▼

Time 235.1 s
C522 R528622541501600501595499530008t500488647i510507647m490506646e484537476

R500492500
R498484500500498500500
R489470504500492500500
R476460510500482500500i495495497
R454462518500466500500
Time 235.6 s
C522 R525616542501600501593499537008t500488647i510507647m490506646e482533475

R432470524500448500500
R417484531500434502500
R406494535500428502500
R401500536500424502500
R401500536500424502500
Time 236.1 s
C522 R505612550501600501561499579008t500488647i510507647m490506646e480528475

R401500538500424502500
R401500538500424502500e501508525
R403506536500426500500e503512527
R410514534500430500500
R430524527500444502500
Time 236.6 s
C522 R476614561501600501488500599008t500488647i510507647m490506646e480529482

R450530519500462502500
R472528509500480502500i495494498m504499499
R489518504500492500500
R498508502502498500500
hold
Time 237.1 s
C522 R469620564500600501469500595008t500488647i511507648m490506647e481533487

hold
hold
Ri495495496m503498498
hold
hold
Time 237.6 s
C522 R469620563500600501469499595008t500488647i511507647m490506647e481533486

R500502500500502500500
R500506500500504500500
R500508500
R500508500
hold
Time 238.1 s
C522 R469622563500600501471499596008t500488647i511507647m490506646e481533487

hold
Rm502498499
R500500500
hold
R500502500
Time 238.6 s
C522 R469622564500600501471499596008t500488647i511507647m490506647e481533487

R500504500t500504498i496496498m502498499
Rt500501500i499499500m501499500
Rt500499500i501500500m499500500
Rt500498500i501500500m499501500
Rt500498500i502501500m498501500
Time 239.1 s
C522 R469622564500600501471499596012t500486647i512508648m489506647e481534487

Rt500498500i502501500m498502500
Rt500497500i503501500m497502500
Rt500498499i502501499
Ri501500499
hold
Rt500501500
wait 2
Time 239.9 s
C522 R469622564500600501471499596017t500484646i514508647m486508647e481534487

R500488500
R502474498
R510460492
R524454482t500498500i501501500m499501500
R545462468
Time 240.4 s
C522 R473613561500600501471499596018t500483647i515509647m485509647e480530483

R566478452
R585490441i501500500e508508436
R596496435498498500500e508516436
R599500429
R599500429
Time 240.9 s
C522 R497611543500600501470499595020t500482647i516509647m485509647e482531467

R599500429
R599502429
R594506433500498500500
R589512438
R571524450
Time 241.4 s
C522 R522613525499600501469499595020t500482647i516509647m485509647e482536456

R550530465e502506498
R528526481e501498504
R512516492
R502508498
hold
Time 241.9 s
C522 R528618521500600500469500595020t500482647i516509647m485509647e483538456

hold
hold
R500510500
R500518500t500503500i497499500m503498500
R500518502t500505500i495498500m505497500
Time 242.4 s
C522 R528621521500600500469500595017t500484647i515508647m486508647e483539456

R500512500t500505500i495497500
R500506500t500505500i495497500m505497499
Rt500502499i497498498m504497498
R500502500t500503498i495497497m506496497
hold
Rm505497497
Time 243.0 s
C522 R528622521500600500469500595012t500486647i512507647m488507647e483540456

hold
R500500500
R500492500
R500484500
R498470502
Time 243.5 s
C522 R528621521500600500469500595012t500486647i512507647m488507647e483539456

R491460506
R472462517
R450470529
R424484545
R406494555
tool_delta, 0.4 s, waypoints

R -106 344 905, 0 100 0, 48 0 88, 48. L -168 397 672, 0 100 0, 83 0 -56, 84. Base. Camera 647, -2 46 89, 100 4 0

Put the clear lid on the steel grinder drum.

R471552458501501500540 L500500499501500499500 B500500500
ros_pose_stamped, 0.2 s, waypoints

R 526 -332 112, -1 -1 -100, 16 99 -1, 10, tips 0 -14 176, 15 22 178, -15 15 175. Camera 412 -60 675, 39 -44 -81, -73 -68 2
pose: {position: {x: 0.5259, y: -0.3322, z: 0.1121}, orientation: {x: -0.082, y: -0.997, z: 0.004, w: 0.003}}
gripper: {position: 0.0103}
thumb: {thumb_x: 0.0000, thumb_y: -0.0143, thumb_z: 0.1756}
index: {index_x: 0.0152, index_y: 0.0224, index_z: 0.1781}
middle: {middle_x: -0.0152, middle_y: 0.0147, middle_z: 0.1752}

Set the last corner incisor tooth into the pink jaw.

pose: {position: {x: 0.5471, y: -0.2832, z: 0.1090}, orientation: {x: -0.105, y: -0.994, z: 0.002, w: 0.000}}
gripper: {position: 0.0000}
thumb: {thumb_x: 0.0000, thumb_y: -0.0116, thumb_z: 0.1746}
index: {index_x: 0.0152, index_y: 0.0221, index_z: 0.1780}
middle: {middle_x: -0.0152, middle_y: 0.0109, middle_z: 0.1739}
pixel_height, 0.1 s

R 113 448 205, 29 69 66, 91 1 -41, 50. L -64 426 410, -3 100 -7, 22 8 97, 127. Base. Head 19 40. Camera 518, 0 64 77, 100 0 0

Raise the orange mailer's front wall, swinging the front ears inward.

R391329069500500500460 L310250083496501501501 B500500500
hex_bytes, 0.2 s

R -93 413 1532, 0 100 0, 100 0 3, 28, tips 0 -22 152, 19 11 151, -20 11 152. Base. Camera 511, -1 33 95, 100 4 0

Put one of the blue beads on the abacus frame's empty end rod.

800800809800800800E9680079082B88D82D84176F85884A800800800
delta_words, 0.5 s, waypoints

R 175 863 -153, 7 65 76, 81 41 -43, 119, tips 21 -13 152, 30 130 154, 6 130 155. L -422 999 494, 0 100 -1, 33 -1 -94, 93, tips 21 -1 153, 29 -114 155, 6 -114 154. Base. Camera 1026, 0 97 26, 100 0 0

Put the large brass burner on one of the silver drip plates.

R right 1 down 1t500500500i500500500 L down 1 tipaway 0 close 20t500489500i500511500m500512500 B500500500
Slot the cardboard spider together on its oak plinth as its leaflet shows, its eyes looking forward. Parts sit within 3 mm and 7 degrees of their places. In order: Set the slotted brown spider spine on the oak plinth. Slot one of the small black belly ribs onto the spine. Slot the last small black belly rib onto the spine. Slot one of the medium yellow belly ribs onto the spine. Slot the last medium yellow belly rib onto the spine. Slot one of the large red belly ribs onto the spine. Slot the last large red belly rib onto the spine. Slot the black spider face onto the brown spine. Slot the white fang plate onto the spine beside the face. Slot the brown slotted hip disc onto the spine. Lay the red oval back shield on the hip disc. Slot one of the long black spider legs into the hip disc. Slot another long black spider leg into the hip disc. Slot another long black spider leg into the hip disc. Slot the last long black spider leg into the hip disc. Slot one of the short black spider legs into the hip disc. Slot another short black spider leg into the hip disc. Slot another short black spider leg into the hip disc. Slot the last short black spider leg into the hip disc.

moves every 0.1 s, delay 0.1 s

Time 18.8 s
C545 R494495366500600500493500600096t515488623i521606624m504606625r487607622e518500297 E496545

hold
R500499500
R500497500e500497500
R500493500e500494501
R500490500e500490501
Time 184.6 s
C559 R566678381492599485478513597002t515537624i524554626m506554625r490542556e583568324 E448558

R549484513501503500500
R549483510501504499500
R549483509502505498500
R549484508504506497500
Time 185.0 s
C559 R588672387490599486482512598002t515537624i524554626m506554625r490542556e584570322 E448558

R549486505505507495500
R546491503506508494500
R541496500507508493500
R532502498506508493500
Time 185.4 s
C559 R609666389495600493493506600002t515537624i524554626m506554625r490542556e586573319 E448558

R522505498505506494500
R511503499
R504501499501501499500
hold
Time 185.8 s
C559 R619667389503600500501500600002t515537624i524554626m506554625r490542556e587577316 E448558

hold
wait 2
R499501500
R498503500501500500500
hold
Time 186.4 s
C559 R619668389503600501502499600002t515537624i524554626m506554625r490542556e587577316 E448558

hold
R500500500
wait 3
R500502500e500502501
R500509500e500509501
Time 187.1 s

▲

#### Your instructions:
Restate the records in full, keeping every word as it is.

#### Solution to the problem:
Time 235.1 s
C522 R528622541501600501595499530008t500488647i510507647m490506646e484537476

R500492500
R498484500500498500500
R489470504500492500500
R476460510500482500500i495495497
R454462518500466500500
Time 235.6 s
C522 R525616542501600501593499537008t500488647i510507647m490506646e482533475

R432470524500448500500
R417484531500434502500
R406494535500428502500
R401500536500424502500
R401500536500424502500
Time 236.1 s
C522 R505612550501600501561499579008t500488647i510507647m490506646e480528475

R401500538500424502500
R401500538500424502500e501508525
R403506536500426500500e503512527
R410514534500430500500
R430524527500444502500
Time 236.6 s
C522 R476614561501600501488500599008t500488647i510507647m490506646e480529482

R450530519500462502500
R472528509500480502500i495494498m504499499
R489518504500492500500
R498508502502498500500
hold
Time 237.1 s
C522 R469620564500600501469500595008t500488647i511507648m490506647e481533487

hold
hold
Ri495495496m503498498
hold
hold
Time 237.6 s
C522 R469620563500600501469499595008t500488647i511507647m490506647e481533486

R500502500500502500500
R500506500500504500500
R500508500
R500508500
hold
Time 238.1 s
C522 R469622563500600501471499596008t500488647i511507647m490506646e481533487

hold
Rm502498499
R500500500
hold
R500502500
Time 238.6 s
C522 R469622564500600501471499596008t500488647i511507647m490506647e481533487

R500504500t500504498i496496498m502498499
Rt500501500i499499500m501499500
Rt500499500i501500500m499500500
Rt500498500i501500500m499501500
Rt500498500i502501500m498501500
Time 239.1 s
C522 R469622564500600501471499596012t500486647i512508648m489506647e481534487

Rt500498500i502501500m498502500
Rt500497500i503501500m497502500
Rt500498499i502501499
Ri501500499
hold
Rt500501500
wait 2
Time 239.9 s
C522 R469622564500600501471499596017t500484646i514508647m486508647e481534487

R500488500
R502474498
R510460492
R524454482t500498500i501501500m499501500
R545462468
Time 240.4 s
C522 R473613561500600501471499596018t500483647i515509647m485509647e480530483

R566478452
R585490441i501500500e508508436
R596496435498498500500e508516436
R599500429
R599500429
Time 240.9 s
C522 R497611543500600501470499595020t500482647i516509647m485509647e482531467

R599500429
R599502429
R594506433500498500500
R589512438
R571524450
Time 241.4 s
C522 R522613525499600501469499595020t500482647i516509647m485509647e482536456

R550530465e502506498
R528526481e501498504
R512516492
R502508498
hold
Time 241.9 s
C522 R528618521500600500469500595020t500482647i516509647m485509647e483538456

hold
hold
R500510500
R500518500t500503500i497499500m503498500
R500518502t500505500i495498500m505497500
Time 242.4 s
C522 R528621521500600500469500595017t500484647i515508647m486508647e483539456

R500512500t500505500i495497500
R500506500t500505500i495497500m505497499
Rt500502499i497498498m504497498
R500502500t500503498i495497497m506496497
hold
Rm505497497
Time 243.0 s
C522 R528622521500600500469500595012t500486647i512507647m488507647e483540456

hold
R500500500
R500492500
R500484500
R498470502
Time 243.5 s
C522 R528621521500600500469500595012t500486647i512507647m488507647e483539456

R491460506
R472462517
R450470529
R424484545
R406494555
tool_delta, 0.4 s, waypoints

R -106 344 905, 0 100 0, 48 0 88, 48. L -168 397 672, 0 100 0, 83 0 -56, 84. Base. Camera 647, -2 46 89, 100 4 0

Put the clear lid on the steel grinder drum.

R471552458501501500540 L500500499501500499500 B500500500
ros_pose_stamped, 0.2 s, waypoints

R 526 -332 112, -1 -1 -100, 16 99 -1, 10, tips 0 -14 176, 15 22 178, -15 15 175. Camera 412 -60 675, 39 -44 -81, -73 -68 2
pose: {position: {x: 0.5259, y: -0.3322, z: 0.1121}, orientation: {x: -0.082, y: -0.997, z: 0.004, w: 0.003}}
gripper: {position: 0.0103}
thumb: {thumb_x: 0.0000, thumb_y: -0.0143, thumb_z: 0.1756}
index: {index_x: 0.0152, index_y: 0.0224, index_z: 0.1781}
middle: {middle_x: -0.0152, middle_y: 0.0147, middle_z: 0.1752}

Set the last corner incisor tooth into the pink jaw.

pose: {position: {x: 0.5471, y: -0.2832, z: 0.1090}, orientation: {x: -0.105, y: -0.994, z: 0.002, w: 0.000}}
gripper: {position: 0.0000}
thumb: {thumb_x: 0.0000, thumb_y: -0.0116, thumb_z: 0.1746}
index: {index_x: 0.0152, index_y: 0.0221, index_z: 0.1780}
middle: {middle_x: -0.0152, middle_y: 0.0109, middle_z: 0.1739}
pixel_height, 0.1 s

R 113 448 205, 29 69 66, 91 1 -41, 50. L -64 426 410, -3 100 -7, 22 8 97, 127. Base. Head 19 40. Camera 518, 0 64 77, 100 0 0

Raise the orange mailer's front wall, swinging the front ears inward.

R391329069500500500460 L310250083496501501501 B500500500
hex_bytes, 0.2 s

R -93 413 1532, 0 100 0, 100 0 3, 28, tips 0 -22 152, 19 11 151, -20 11 152. Base. Camera 511, -1 33 95, 100 4 0

Put one of the blue beads on the abacus frame's empty end rod.

800800809800800800E9680079082B88D82D84176F85884A800800800
delta_words, 0.5 s, waypoints

R 175 863 -153, 7 65 76, 81 41 -43, 119, tips 21 -13 152, 30 130 154, 6 130 155. L -422 999 494, 0 100 -1, 33 -1 -94, 93, tips 21 -1 153, 29 -114 155, 6 -114 154. Base. Camera 1026, 0 97 26, 100 0 0

Put the large brass burner on one of the silver drip plates.

R right 1 down 1t500500500i500500500 L down 1 tipaway 0 close 20t500489500i500511500m500512500 B500500500
Slot the cardboard spider together on its oak plinth as its leaflet shows, its eyes looking forward. Parts sit within 3 mm and 7 degrees of their places. In order: Set the slotted brown spider spine on the oak plinth. Slot one of the small black belly ribs onto the spine. Slot the last small black belly rib onto the spine. Slot one of the medium yellow belly ribs onto the spine. Slot the last medium yellow belly rib onto the spine. Slot one of the large red belly ribs onto the spine. Slot the last large red belly rib onto the spine. Slot the black spider face onto the brown spine. Slot the white fang plate onto the spine beside the face. Slot the brown slotted hip disc onto the spine. Lay the red oval back shield on the hip disc. Slot one of the long black spider legs into the hip disc. Slot another long black spider leg into the hip disc. Slot another long black spider leg into the hip disc. Slot the last long black spider leg into the hip disc. Slot one of the short black spider legs into the hip disc. Slot another short black spider leg into the hip disc. Slot another short black spider leg into the hip disc. Slot the last short black spider leg into the hip disc.

moves every 0.1 s, delay 0.1 s

Time 18.8 s
C545 R494495366500600500493500600096t515488623i521606624m504606625r487607622e518500297 E496545

hold
R500499500
R500497500e500497500
R500493500e500494501
R500490500e500490501
Time 184.6 s
C559 R566678381492599485478513597002t515537624i524554626m506554625r490542556e583568324 E448558

R549484513501503500500
R549483510501504499500
R549483509502505498500
R549484508504506497500
Time 185.0 s
C559 R588672387490599486482512598002t515537624i524554626m506554625r490542556e584570322 E448558

R549486505505507495500
R546491503506508494500
R541496500507508493500
R532502498506508493500
Time 185.4 s
C559 R609666389495600493493506600002t515537624i524554626m506554625r490542556e586573319 E448558

R522505498505506494500
R511503499
R504501499501501499500
hold
Time 185.8 s
C559 R619667389503600500501500600002t515537624i524554626m506554625r490542556e587577316 E448558

hold
wait 2
R499501500
R498503500501500500500
hold
Time 186.4 s
C559 R619668389503600501502499600002t515537624i524554626m506554625r490542556e587577316 E448558

hold
R500500500
wait 3
R500502500e500502501
R500509500e500509501
Time 187.1 s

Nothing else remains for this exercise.